In this way we filter the given Dots and create Arc segments to the SVG. Line segments are only added if no fitting Arc is found.
<path d="M STARTPOINT A RADIUSX RADIUSY ROTATIONX LARGE_ARC CLOCKWISE ENDPOINT" stroke="red" fill="none"/>
To fully describe an Arc as given in the SVG standard, we need seven Stats:
- STARTPOINT: The starting point of the arc curve.
- RADIUSX: The radius of the circle
- RADIUSY: Since we at this point only accept circles, no ellipses, this second radius is always identical to RADIUSX
- ROTATIONX: For the same reason, the rotation of the ellipses is irrelevant and can always be 0
- LARGE_ARC: There are two possibilities move an arc around a circle. They can be differentiated by deciding if the arc spans more than half of the circle.
- CLOCKWISE: There are two possibilities to move the described arc curve, depending on which of the two mirroridentical possible circles touching the two points are used. This can be differentiated by deciding if the arc curve from start to finish moves clockwise or anticlockwise around the circle.
- ENDPOINT: The endpoint of the arc curve.
Since we already have the circle with its radius defined, we just need to use linear algebra to decide the two boolean parts LARGE_ARC and CLOCKWISE. They can be decided, respectively, by comparing the angle between the vectors from the centerpoint of the circle to the start and endpoints, and comparing the absolute position between the first and second found point to the position of the circle center.
Blended movement
For this sub-goal of the project, we first aimed to understand the definition of a drawing robot with blended movement. According to a discussion on the RoboDK forum titled Rounding Feature, we learned that manually using the “set rounding” instruction can smooth movements and prevent jerky results. Additionally, by watching a video provided by our instructor, we gained a better understanding of Blended Movement.However, during our implementation, we discovered that we could set the rounding accuracy programmatically by calling the function setRounding
.
Robot.setRounding(rounding_mm)
The setRounding
function has a default parameter value of -1
, which enables point-to-point movements.
If smooth movements are desired, this parameter must be set to a value greater than 0
. Consequently, we decided to increase the rounding accuracy to a specific parameter, C_DIS
, which is utilized for the KUKA robot.
To verify our understanding, we conducted experimental testing as a necessary step.
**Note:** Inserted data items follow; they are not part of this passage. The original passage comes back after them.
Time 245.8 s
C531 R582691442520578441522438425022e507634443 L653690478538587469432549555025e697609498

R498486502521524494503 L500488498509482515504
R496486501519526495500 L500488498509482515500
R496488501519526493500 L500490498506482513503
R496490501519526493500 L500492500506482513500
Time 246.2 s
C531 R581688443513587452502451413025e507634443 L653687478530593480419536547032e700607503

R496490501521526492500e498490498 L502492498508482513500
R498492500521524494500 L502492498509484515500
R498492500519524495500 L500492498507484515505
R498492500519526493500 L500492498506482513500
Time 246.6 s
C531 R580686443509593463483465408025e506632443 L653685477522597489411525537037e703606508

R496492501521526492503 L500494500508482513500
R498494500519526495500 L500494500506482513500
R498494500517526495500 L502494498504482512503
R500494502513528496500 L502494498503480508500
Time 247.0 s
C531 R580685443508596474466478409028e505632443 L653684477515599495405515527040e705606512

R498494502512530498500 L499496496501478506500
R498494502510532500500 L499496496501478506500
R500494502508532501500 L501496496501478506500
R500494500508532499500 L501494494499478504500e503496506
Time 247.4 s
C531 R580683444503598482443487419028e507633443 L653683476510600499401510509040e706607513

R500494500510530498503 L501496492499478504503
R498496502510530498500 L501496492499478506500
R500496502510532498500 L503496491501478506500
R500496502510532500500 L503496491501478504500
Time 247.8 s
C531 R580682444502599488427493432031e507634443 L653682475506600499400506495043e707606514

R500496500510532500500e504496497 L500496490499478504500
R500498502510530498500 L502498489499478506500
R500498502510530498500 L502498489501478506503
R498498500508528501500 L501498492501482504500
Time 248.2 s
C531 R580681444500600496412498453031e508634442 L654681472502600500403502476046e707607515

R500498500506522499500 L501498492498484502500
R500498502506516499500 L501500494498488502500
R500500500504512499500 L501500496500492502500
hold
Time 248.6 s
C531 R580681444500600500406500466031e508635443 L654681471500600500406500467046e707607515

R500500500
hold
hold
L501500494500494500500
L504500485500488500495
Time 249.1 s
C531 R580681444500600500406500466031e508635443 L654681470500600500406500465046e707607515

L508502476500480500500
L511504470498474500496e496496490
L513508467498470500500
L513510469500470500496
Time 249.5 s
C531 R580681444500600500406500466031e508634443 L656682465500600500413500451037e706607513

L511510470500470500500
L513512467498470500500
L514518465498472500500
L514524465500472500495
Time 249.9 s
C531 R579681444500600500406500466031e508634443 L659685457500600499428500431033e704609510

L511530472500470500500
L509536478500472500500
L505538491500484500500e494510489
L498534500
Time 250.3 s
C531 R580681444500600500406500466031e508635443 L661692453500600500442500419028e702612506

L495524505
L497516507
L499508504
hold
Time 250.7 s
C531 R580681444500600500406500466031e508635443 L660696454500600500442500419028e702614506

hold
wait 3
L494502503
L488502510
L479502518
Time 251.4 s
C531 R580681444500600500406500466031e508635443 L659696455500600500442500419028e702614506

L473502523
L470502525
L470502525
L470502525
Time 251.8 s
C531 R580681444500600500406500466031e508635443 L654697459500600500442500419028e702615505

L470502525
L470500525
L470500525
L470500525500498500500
Two versions of the testing were recorded:
- one where the rounding accuracy was set to the default value of
-1
- another where the parameter was set to a value greater than
0
.
As expected, the differences between the two testing versions were noticeable and distinguishable. The robot arm with the default rounding accuracy value moved considerably slower. When it reached one target, it would stop momentarily before proceeding to the next target. In contrast, the robot in the second version exhibited prompt and compact motion, moving smoothly from one target to the next.
Model a tool
To improve the accuracy of simulating the drawing procedure, we decided to use a drawing software called FreeCAD to design a marker pen. By following a series of beginner tutorials, we learned the basics of FreeCAD, such as creating sketches, chamfering selected edges, and creating pockets with selected sketches, among other essential techniques.
Our plan to model the marker pen involves creating two separate components: the Base and the Marker Pen.